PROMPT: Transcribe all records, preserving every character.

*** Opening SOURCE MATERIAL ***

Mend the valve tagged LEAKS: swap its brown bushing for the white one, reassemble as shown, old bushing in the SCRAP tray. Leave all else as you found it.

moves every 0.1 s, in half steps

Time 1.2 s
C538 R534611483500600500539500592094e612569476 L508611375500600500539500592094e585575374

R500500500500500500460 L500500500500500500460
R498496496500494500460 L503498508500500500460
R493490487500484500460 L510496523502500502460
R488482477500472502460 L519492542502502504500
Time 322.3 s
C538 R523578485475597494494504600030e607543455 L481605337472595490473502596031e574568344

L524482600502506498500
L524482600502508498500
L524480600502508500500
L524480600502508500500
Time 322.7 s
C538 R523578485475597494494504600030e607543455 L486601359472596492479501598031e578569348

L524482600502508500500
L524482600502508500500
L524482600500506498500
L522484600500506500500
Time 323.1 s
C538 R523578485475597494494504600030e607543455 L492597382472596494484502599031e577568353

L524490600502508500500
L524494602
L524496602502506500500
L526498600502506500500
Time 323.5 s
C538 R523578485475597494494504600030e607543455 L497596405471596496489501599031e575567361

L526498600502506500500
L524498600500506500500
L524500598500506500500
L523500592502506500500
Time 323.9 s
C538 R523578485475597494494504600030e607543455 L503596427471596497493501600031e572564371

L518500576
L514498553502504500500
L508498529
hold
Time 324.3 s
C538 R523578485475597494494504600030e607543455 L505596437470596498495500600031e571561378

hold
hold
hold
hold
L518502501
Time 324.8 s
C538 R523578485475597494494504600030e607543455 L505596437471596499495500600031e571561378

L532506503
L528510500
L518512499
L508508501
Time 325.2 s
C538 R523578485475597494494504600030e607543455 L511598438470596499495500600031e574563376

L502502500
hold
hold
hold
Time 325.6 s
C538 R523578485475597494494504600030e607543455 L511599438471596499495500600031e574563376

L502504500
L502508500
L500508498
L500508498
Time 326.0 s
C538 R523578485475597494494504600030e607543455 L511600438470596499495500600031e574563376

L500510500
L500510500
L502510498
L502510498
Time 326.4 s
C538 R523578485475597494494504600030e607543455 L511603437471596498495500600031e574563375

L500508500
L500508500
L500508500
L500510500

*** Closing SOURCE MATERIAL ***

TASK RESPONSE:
Mend the valve tagged LEAKS: swap its brown bushing for the white one, reassemble as shown, old bushing in the SCRAP tray. Leave all else as you found it.

moves every 0.1 s, in half steps

Time 1.2 s
C538 R534611483500600500539500592094e612569476 L508611375500600500539500592094e585575374

R500500500500500500460 L500500500500500500460
R498496496500494500460 L503498508500500500460
R493490487500484500460 L510496523502500502460
R488482477500472502460 L519492542502502504500
Time 322.3 s
C538 R523578485475597494494504600030e607543455 L481605337472595490473502596031e574568344

L524482600502506498500
L524482600502508498500
L524480600502508500500
L524480600502508500500
Time 322.7 s
C538 R523578485475597494494504600030e607543455 L486601359472596492479501598031e578569348

L524482600502508500500
L524482600502508500500
L524482600500506498500
L522484600500506500500
Time 323.1 s
C538 R523578485475597494494504600030e607543455 L492597382472596494484502599031e577568353

L524490600502508500500
L524494602
L524496602502506500500
L526498600502506500500
Time 323.5 s
C538 R523578485475597494494504600030e607543455 L497596405471596496489501599031e575567361

L526498600502506500500
L524498600500506500500
L524500598500506500500
L523500592502506500500
Time 323.9 s
C538 R523578485475597494494504600030e607543455 L503596427471596497493501600031e572564371

L518500576
L514498553502504500500
L508498529
hold
Time 324.3 s
C538 R523578485475597494494504600030e607543455 L505596437470596498495500600031e571561378

hold
hold
hold
hold
L518502501
Time 324.8 s
C538 R523578485475597494494504600030e607543455 L505596437471596499495500600031e571561378

L532506503
L528510500
L518512499
L508508501
Time 325.2 s
C538 R523578485475597494494504600030e607543455 L511598438470596499495500600031e574563376

L502502500
hold
hold
hold
Time 325.6 s
C538 R523578485475597494494504600030e607543455 L511599438471596499495500600031e574563376

L502504500
L502508500
L500508498
L500508498
Time 326.0 s
C538 R523578485475597494494504600030e607543455 L511600438470596499495500600031e574563376

L500510500
L500510500
L502510498
L502510498
Time 326.4 s
C538 R523578485475597494494504600030e607543455 L511603437471596498495500600031e574563375

L500508500
L500508500
L500508500
L500510500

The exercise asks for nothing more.